Min: 05-04-2009 Max: 01-01-2018
Do any variables have missing values, and if so which ones have more NA values than others? Why might that be the case?
summary(trump_tweets)
## source id_str text
## Length:20761 Length:20761 Length:20761
## Class :character Class :character Class :character
## Mode :character Mode :character Mode :character
##
##
##
## created_at retweet_count in_reply_to_user_id_str
## Min. :2009-05-04 13:54:25 Min. : 0 Length:20761
## 1st Qu.:2013-02-13 14:15:54 1st Qu.: 34 Class :character
## Median :2014-05-03 07:07:38 Median : 264 Mode :character
## Mean :2014-08-02 16:29:32 Mean : 3854
## 3rd Qu.:2016-02-13 20:17:51 3rd Qu.: 3267
## Max. :2018-01-01 08:37:52 Max. :369530
## favorite_count is_retweet
## Min. : 0 Mode :logical
## 1st Qu.: 22 FALSE:20761
## Median : 173
## Mean : 13591
## 3rd Qu.: 8573
## Max. :633253
There are missing values in the in_reply_to_user_id_str. The number of NA’s is found by inputting the following code: sum(is.na(trump_tweets$in_reply_to_user_id_str)) (the answer is 18319 missing values)

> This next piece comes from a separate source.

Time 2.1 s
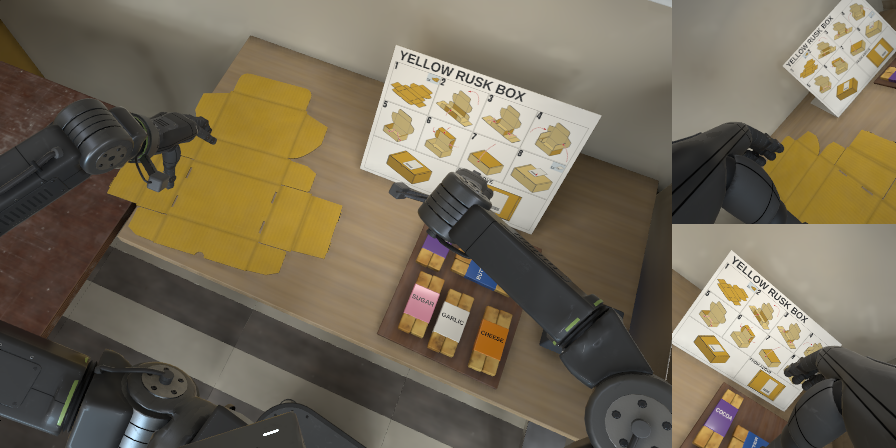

The subject matter describes different tweets that Trump has sent out over the span of years 2009 through 2017. The data tells us items like what the tweets said, number of characters, number of times it was retweeted, and number of times it was favorited.

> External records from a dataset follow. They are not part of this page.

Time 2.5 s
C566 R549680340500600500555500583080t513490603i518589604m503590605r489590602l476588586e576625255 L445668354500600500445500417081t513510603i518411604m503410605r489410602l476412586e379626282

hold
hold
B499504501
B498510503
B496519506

All tweets from Donald Trump’s twitter account from 2009 to 2017 Source:The Trump Twitter Archive: http://www.trumptwitterarchive.com
Summary table template:
| Variable | Description |
|---|---|
| source | Device or service used to compose tweet. |
| id_str | Tweet ID. |
| text | Tweet. |
| created_at | Data and time tweet was tweeted. |
| retweet_count | How many times tweet had been retweeted at time dataset was created. |
| in_reply_to_user_id_str | If a reply, the user id of person being replied to. |
| favorite_count | Number of times tweet had been favored at time dataset was created. |
| is_retweet | A logical telling us if it is a retweet or not. |
# Write R code here to create your first plot
ggplot(data = trump_tweets, aes(x = retweet_count, y = favorite_count)) +
geom_point()
Write a description and interpretation of your first plot here. The scatterplot I created graphed retweet_count on the x axis, and favorite_count on the y axis. In other words, the number of times the tweet has been retweeted at the time the dataset was created is plotted on the x, and the number of times the tweet had been favorited at the time the dataset was created is plotted on the y. The data points appear to plot close together near 0, and then get farther apart as the number of retweets and favorites of the tweets increases. There is a relatively linear pattern, however, there is not an equal distribution of points along a linear line; they clump together by 0 and then there is very few farther out (towards the right).
# Write R code here to create your second plot
trump_tweets <- trump_tweets %>% mutate(count_type = if_else(retweet_count < 1000, '1 Lowest',
if_else(retweet_count < 2000, '2 Lower',
if_else(retweet_count < 3000, '3 Low',
if_else(retweet_count < 4000, '4 Low Medium',
if_else(retweet_count < 5000, '5 Medium',
if_else(retweet_count < 6000, '6 High Medium',
if_else(retweet_count < 7000, '7 High',
if_else(retweet_count < 8000, '8 Higher','9 Highest')))))))))
ggplot(data = trump_tweets) +
geom_bar(aes(x = count_type, fill = count_type))
Write a description and interpretation of your second plot here. The histogram plots the number of times the tweet had been retweeted at the time the dataset was created, and I subjected this data to a maximum number of tweets at 1000 in order to provide an actual image of the histogram (because it wouldn’t generate with so many data points for the variable). After plotting, it is evident that the highest number of retweets was 1, and the second highest value of retweets was 9. The lowest number of retweets was 8, and the second lowest value of retweets was 7.